There are nice things happening. It’s not all bad. I no longer have to go through the house looking for things to clean with bleach. He isn’t touching things and leaving e. coli and other things on them. I can put the flatware back in its drawer instead of keeping it hidden so he won’t lick food off of it and put it back. I’m not wondering what kind of hygiene crisis will occur today. I’m not dreading unpleasant conversations, except for the one we may have when I visit him later.

Maybe I can take down the little signs I’ve put everywhere. “DO NOT WASH ANYTHING BY HAND.” “DO NOT USE THESE DISHES.” “DO NOT LOCK ME OUT.” They are disturbing reminders of his illness and his absence. If I take them down, though, am I not nailing him into his coffin, in a way? To take them down is to say, “You’re all finished. You’re not coming back.” Leaving them up makes me feel like I can resurrect him.

Things would be much better if he were a self-aware person. He insists on clinging to denial. He says he doesn’t believe he has dementia. You can say that’s the dementia talking, but he said the same thing back when he was still mostly sound. The year he retired, he knew perfectly well he had dementia, and he told his doctor and me that we were wrong. He is still sharp enough to know what his problem is. He doesn’t know his address, he can’t use a computer, and other people show up to bathe and dress him. To put it harshly, even to a demented person, those are very good clues.

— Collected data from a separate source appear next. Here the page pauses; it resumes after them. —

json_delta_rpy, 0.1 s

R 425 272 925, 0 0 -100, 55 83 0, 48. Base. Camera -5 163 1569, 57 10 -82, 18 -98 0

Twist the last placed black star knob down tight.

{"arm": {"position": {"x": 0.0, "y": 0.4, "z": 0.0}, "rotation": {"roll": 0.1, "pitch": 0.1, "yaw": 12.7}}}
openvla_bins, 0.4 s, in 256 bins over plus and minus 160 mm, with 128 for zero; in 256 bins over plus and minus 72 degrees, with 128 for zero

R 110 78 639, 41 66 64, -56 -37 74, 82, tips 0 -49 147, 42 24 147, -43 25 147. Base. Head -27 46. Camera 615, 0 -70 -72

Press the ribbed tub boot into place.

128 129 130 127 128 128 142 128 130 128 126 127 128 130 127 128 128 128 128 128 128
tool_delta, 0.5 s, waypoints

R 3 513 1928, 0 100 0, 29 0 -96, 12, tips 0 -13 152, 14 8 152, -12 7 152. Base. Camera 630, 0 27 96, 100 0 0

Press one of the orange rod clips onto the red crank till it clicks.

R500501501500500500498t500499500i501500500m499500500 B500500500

Because he won’t admit the truth, he has to look for explanations he likes better. My selfishness is high on the list. He brings that canard up, and then later, when he feels better, he tells he what a great son I am. He seems disappointed when I don’t hug him and break into tears, but then I’m the same guy who was accused of the worst kind of selfishness earlier.

I wish he would say, “I know I have a very serious problem. I know you can’t take care of me, and that I have put you under great stress. I know that if I stay in the house, you will be a prisoner, and you won’t be able to get anything done. Don’t feel bad about it. It’s not your fault. I know you didn’t cause my problem, and you have done a great deal for me already. I understand.”

Thank God I’m not caring for my sister as well. Two denial-and-accusation artists would be too much. She is much, much worse than he is, and she also hates me and wishes she could erase me and my memory from the earth.

Some people rely on God to fill their needs, and others use other people up, discard them, and look for fresh hosts. There is literally no limit to the suffering my sister would allow me to experience in order to prevent her from having to accept the consequences of her life of toxic words and actions. My dad is not as extreme, but he would be willing to live here and let me pour myself into him until my life was ruined.

I’m going to quit writing so I can run out to the ALF and spend some time with my dad. I don’t know if it will go well, but I want to find out if the move will improve our relationship, as I am hoping. If not, it will be his choice, not mine.

I plan to take him a Bible. Can’t hurt.